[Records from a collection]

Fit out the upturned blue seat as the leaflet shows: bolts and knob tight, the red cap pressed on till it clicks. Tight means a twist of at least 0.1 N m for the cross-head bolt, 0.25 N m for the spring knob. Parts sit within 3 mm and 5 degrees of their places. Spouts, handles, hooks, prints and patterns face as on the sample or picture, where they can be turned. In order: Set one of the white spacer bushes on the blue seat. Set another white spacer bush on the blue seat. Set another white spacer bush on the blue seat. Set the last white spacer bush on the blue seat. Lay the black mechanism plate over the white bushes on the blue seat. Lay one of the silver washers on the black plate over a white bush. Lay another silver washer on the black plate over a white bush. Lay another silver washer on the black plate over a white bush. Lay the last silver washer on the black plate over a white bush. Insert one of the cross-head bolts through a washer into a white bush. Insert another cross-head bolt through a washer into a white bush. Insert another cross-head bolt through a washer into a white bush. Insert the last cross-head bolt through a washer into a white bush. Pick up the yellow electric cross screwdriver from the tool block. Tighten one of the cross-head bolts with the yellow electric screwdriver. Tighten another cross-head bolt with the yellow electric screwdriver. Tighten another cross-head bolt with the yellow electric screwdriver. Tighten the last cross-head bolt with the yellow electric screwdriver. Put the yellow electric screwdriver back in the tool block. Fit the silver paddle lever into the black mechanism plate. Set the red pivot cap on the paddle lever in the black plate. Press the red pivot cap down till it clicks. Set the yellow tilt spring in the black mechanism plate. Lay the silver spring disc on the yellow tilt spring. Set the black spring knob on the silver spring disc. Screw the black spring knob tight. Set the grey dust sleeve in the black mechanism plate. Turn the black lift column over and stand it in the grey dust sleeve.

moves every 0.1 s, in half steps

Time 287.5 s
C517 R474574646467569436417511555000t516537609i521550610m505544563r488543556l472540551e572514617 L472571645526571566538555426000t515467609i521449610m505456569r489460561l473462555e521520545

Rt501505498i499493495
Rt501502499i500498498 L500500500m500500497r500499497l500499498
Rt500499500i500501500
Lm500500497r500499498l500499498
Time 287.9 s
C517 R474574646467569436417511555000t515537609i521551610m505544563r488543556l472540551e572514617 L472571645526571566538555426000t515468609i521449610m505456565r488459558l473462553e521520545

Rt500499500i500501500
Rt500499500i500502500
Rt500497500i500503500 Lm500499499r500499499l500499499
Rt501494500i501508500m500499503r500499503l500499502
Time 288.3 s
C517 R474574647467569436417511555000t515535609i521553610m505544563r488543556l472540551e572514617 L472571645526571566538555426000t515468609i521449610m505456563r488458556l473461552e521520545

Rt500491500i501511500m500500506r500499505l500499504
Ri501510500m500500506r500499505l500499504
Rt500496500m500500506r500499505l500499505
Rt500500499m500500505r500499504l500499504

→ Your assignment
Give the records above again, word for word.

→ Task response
Fit out the upturned blue seat as the leaflet shows: bolts and knob tight, the red cap pressed on till it clicks. Tight means a twist of at least 0.1 N m for the cross-head bolt, 0.25 N m for the spring knob. Parts sit within 3 mm and 5 degrees of their places. Spouts, handles, hooks, prints and patterns face as on the sample or picture, where they can be turned. In order: Set one of the white spacer bushes on the blue seat. Set another white spacer bush on the blue seat. Set another white spacer bush on the blue seat. Set the last white spacer bush on the blue seat. Lay the black mechanism plate over the white bushes on the blue seat. Lay one of the silver washers on the black plate over a white bush. Lay another silver washer on the black plate over a white bush. Lay another silver washer on the black plate over a white bush. Lay the last silver washer on the black plate over a white bush. Insert one of the cross-head bolts through a washer into a white bush. Insert another cross-head bolt through a washer into a white bush. Insert another cross-head bolt through a washer into a white bush. Insert the last cross-head bolt through a washer into a white bush. Pick up the yellow electric cross screwdriver from the tool block. Tighten one of the cross-head bolts with the yellow electric screwdriver. Tighten another cross-head bolt with the yellow electric screwdriver. Tighten another cross-head bolt with the yellow electric screwdriver. Tighten the last cross-head bolt with the yellow electric screwdriver. Put the yellow electric screwdriver back in the tool block. Fit the silver paddle lever into the black mechanism plate. Set the red pivot cap on the paddle lever in the black plate. Press the red pivot cap down till it clicks. Set the yellow tilt spring in the black mechanism plate. Lay the silver spring disc on the yellow tilt spring. Set the black spring knob on the silver spring disc. Screw the black spring knob tight. Set the grey dust sleeve in the black mechanism plate. Turn the black lift column over and stand it in the grey dust sleeve.

moves every 0.1 s, in half steps

Time 287.5 s
C517 R474574646467569436417511555000t516537609i521550610m505544563r488543556l472540551e572514617 L472571645526571566538555426000t515467609i521449610m505456569r489460561l473462555e521520545

Rt501505498i499493495
Rt501502499i500498498 L500500500m500500497r500499497l500499498
Rt500499500i500501500
Lm500500497r500499498l500499498
Time 287.9 s
C517 R474574646467569436417511555000t515537609i521551610m505544563r488543556l472540551e572514617 L472571645526571566538555426000t515468609i521449610m505456565r488459558l473462553e521520545

Rt500499500i500501500
Rt500499500i500502500
Rt500497500i500503500 Lm500499499r500499499l500499499
Rt501494500i501508500m500499503r500499503l500499502
Time 288.3 s
C517 R474574647467569436417511555000t515535609i521553610m505544563r488543556l472540551e572514617 L472571645526571566538555426000t515468609i521449610m505456563r488458556l473461552e521520545

Rt500491500i501511500m500500506r500499505l500499504
Ri501510500m500500506r500499505l500499504
Rt500496500m500500506r500499505l500499505
Rt500500499m500500505r500499504l500499504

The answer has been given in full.